Name	Type	Description
base_url	Union[httpx.URL, str]	The base URL of the model server
model_name	str	The name of the model for which to get an explanation
data	dict	The input data for the model
headers	Mapping[str, str]	headers to include in the request
timeout	Union[float, None, tuple, httpx.Timeout]	Timeout configuration for the request

Returns¶

Return Type: dict

The explanation response from the model server as a dict.

Raises¶

UnsupportedProtocol: If the protocol specified in the configuration is not supported.

HTTPStatusError: If the response status code indicates an error.

is_server_ready()¶

is_server_ready(base_url, headers=None, timeout=None) _async

Check if the inference server is ready.
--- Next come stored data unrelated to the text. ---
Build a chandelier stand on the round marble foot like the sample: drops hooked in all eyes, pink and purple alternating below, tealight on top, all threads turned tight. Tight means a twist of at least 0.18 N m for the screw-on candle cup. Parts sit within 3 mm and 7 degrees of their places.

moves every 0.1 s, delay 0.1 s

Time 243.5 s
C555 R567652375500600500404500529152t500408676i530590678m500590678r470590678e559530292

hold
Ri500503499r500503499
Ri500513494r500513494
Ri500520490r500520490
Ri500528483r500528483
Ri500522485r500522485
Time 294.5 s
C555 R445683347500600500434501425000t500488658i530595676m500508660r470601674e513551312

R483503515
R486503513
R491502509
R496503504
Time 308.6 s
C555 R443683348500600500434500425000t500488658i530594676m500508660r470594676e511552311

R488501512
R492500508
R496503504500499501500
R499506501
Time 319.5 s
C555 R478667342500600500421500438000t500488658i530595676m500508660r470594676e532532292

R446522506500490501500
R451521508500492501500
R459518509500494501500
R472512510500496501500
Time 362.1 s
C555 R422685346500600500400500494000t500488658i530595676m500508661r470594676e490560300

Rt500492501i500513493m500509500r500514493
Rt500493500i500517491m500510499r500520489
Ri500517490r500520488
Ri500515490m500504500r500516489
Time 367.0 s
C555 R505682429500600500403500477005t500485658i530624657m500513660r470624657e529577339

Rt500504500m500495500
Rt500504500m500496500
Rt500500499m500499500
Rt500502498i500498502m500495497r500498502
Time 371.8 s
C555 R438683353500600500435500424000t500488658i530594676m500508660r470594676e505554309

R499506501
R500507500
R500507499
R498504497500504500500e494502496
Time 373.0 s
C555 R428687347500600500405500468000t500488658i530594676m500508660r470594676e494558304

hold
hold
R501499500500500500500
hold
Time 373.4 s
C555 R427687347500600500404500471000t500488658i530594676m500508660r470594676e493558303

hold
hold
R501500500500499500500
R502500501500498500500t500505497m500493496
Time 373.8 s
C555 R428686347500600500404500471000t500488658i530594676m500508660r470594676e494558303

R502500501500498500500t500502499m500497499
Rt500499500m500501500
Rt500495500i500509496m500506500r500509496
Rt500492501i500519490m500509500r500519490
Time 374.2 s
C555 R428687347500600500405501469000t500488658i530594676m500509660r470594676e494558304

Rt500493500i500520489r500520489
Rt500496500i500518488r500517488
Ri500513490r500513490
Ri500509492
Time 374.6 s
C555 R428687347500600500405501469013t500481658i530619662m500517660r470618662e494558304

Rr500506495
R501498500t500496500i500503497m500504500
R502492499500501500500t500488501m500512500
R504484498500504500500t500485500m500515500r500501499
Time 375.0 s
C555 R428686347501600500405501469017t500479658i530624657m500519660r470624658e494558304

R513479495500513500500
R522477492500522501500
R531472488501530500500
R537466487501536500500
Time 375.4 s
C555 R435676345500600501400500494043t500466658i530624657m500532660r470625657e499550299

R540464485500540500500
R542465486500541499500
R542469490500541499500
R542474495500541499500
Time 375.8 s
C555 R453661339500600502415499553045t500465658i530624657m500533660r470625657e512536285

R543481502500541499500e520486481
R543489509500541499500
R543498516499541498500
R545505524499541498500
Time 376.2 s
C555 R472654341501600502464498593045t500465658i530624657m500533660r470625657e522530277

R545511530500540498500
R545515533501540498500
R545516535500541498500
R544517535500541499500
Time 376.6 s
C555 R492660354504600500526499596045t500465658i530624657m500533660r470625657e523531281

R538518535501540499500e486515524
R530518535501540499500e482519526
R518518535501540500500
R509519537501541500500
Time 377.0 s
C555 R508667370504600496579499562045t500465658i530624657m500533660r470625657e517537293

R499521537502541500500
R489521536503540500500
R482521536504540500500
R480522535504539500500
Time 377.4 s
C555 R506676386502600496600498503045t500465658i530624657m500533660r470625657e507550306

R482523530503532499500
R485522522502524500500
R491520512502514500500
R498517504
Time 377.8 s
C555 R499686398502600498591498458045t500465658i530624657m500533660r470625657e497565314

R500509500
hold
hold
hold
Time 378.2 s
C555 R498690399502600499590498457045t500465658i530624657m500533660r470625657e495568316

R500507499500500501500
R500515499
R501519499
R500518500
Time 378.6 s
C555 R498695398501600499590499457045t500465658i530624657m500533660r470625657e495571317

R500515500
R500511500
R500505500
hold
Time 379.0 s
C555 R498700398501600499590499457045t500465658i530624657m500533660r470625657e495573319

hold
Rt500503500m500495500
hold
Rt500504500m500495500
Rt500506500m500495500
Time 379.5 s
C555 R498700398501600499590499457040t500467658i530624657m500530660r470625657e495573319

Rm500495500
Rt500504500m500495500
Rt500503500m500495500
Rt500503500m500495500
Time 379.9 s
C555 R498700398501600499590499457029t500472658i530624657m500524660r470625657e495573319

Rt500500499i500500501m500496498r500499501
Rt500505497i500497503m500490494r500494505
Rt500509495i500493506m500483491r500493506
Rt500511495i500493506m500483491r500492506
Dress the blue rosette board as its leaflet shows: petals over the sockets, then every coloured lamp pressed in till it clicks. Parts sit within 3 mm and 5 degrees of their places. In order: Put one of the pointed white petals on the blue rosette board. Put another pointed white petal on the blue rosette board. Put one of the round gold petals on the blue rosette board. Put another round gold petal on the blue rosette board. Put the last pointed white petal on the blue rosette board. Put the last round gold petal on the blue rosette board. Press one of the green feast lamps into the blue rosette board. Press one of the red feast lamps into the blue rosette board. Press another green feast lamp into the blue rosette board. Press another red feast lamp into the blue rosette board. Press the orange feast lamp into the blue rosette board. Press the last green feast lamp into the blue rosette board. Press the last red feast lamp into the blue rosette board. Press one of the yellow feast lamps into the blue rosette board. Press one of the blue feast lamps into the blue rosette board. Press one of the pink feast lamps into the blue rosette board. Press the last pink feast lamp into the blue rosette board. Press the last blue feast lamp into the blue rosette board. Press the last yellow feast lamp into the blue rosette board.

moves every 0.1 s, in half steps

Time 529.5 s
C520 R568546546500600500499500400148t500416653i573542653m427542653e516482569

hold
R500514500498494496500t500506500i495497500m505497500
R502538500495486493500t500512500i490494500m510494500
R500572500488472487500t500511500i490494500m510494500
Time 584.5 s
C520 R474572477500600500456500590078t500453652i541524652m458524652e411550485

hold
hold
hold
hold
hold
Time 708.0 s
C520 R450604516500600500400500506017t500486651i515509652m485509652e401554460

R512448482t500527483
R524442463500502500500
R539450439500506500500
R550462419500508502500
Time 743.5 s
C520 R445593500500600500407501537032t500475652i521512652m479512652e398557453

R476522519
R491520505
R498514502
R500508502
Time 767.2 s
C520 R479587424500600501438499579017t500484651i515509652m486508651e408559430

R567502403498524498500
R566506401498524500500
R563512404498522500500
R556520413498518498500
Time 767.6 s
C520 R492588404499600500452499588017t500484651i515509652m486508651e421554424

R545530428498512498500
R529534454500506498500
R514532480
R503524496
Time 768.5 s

Only supports V2 protocol.

Example¶

from kserve import RESTConfig, InferenceRESTClient

config = RESTConfig(protocol="v2", retries=5, timeout=30)

client = InferenceClient(config)
is_ready = await client.is_server_ready("https://example.com:443")
if is_ready:
    print("Server is ready")
else:
    print("Server is not ready")

Parameters¶

Name	Type	Description
base_url	Union[httpx.URL, str]	The base URL of the model server
headers	Mapping[str, str]	headers to include in the request
timeout	Union[float, None, tuple, httpx.Timeout]	Timeout configuration for the request

Returns¶

Return Type: bool

True: if the Inference Server is ready False: if the Inference Server is not ready

Raises¶

UnsupportedProtocol: If the protocol specified in the configuration is not supported.

HTTPStatusError: If the response status code indicates an error.

is_server_live()¶

is_server_live(base_url, headers=None, timeout=USE_CLIENT_DEFAULT) _async

Return the liveness status of the inference server.

Example¶

from kserve import RESTConfig, InferenceRESTClient

config = RESTConfig(protocol="v2", retries=5, timeout=30)

client = InferenceClient(config)
is_live = await client.is_server_live("https://example.com:443")
if is_live:
    print("Server is live")
else:
    print("Server is not live")

Parameters¶

Name	Type	Description
base_url	Union[httpx.URL, str]	The base URL of the model server
headers	Mapping[str, str]	headers to include in the request
timeout	Union[float, None, tuple, httpx.Timeout]	Timeout configuration for the request

Returns¶

Return Type: bool

True: if the Inference Server is live False: if the Inference Server is not live

Raises¶

UnsupportedProtocol: If the protocol specified in the configuration is not supported.

HTTPStatusError: If the response status code indicates an error.

is_model_ready()¶

is_model_ready(base_url, model_name, headers=None, timeout=USE_CLIENT_DEFAULT) _async

Return the readiness status of the specified model.

Example¶

from kserve import RESTConfig, InferenceRESTClient

config = RESTConfig(protocol="v2", retries=5, timeout=30)

client = InferenceClient(config)
base_url = "https://example.com:443"
model_name = "my_model"
is_reay = await client.is_model_ready(base_url, model_name)
if is_ready:
    print("Model is ready")
else:
    print("Model is not ready")

Parameters¶

Name	Type	Description
base_url	Union[httpx.URL, str]	The base URL of the model server
model_name	str	The name of the model to be used for inference
headers	Mapping[str, str]	headers to include in the request
timeout	Union[float, None, tuple, httpx.Timeout]	Timeout configuration for the request

Returns¶

Return Type: bool

True: if the Model is ready False: if the Model is not ready

Raises¶

UnsupportedProtocol: If the protocol specified in the configuration is not supported.

HTTPStatusError: If the response status code indicates an error.